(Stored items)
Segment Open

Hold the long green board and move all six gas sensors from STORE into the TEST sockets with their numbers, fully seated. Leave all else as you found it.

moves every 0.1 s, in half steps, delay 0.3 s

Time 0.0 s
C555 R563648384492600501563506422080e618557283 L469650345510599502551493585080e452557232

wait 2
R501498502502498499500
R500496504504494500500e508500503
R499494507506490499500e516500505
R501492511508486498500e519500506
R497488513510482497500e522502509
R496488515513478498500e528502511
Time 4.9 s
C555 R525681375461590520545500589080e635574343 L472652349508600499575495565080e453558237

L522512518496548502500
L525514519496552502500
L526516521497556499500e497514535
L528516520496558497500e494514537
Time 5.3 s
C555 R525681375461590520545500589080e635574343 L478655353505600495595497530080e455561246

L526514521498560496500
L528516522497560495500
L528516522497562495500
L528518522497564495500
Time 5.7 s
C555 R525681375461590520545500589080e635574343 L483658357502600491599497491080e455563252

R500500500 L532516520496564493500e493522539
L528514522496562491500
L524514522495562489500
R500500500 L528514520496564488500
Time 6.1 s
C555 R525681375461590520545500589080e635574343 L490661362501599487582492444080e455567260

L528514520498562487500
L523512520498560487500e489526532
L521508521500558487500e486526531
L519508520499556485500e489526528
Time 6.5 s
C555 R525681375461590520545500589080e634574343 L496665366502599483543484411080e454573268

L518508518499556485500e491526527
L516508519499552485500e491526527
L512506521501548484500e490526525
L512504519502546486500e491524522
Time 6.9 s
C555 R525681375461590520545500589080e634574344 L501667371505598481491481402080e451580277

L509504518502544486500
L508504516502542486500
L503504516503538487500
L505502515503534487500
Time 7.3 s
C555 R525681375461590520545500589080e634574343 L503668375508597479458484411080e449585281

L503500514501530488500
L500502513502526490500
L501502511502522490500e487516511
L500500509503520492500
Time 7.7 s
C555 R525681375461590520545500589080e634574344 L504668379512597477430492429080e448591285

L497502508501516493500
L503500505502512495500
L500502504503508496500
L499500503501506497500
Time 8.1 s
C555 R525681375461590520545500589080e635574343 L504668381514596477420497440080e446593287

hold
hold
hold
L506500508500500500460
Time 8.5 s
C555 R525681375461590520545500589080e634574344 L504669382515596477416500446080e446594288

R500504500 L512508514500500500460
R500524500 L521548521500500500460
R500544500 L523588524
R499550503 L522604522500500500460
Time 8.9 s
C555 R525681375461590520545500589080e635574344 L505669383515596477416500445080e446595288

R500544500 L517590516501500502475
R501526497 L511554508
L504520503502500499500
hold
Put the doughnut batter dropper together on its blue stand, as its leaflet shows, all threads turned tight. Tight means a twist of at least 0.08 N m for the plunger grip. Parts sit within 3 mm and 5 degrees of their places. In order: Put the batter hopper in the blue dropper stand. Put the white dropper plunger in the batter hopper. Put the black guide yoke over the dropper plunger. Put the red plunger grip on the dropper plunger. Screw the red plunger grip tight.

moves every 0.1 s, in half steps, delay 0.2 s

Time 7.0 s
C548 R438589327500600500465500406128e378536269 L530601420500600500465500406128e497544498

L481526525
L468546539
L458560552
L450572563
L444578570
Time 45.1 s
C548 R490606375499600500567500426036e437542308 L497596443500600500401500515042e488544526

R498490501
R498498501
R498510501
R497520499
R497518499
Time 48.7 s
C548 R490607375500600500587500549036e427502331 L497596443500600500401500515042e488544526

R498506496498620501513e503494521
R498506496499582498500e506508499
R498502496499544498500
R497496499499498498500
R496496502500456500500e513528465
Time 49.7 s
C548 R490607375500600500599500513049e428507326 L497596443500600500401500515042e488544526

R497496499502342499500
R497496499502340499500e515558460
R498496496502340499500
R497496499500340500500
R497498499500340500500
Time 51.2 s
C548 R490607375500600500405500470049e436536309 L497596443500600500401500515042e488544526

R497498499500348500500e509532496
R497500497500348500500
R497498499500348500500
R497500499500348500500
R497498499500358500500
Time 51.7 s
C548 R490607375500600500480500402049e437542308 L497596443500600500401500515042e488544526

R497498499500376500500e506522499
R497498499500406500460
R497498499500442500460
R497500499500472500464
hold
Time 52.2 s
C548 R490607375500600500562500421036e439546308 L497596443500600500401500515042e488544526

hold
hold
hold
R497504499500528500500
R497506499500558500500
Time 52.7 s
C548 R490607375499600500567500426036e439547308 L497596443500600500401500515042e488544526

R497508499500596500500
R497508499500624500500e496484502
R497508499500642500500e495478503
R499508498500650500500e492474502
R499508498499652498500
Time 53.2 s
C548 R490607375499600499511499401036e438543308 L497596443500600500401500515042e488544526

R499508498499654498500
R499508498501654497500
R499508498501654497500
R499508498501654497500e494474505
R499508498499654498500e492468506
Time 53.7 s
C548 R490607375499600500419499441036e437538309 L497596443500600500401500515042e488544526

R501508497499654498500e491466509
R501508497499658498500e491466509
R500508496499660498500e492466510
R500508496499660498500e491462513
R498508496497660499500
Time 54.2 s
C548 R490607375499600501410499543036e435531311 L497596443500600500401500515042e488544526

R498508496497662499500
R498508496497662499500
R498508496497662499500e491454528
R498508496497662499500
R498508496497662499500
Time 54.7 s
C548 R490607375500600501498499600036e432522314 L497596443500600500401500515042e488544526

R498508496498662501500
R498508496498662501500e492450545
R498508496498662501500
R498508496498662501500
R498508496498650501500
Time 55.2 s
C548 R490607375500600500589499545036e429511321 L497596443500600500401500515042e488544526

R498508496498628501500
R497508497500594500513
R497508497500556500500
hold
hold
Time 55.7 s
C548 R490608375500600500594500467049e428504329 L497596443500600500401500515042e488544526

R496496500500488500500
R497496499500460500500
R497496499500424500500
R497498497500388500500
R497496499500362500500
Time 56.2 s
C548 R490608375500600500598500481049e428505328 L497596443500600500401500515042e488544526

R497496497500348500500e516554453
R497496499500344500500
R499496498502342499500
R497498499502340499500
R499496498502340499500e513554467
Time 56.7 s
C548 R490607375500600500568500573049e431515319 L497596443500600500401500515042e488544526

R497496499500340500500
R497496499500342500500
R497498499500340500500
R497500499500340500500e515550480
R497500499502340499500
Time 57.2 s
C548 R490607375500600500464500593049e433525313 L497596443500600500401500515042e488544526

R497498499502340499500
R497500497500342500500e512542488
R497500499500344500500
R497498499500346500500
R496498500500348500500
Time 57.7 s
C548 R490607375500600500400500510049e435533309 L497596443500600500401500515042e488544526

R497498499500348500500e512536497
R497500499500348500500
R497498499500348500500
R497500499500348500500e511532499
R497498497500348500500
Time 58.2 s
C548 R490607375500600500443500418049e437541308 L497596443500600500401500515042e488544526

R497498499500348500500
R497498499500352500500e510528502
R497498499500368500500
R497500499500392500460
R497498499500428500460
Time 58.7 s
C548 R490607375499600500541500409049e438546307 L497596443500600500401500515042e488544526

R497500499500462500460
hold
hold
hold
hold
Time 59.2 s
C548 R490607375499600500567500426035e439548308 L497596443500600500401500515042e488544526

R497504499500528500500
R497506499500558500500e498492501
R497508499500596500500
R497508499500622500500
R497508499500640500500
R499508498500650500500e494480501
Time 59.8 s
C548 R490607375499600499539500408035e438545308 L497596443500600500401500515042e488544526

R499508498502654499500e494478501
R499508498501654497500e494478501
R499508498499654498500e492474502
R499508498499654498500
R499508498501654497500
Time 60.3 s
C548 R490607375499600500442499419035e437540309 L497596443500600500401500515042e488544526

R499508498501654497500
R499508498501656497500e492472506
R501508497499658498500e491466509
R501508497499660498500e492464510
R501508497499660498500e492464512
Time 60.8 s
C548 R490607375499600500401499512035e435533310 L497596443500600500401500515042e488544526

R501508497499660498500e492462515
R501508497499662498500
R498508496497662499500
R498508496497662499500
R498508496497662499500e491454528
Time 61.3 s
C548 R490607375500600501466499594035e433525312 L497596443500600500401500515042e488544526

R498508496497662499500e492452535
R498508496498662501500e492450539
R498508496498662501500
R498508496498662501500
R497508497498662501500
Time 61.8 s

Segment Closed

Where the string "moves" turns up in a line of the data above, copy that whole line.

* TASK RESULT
moves every 0.1 s, in half steps, delay 0.3 s
moves every 0.1 s, in half steps, delay 0.2 s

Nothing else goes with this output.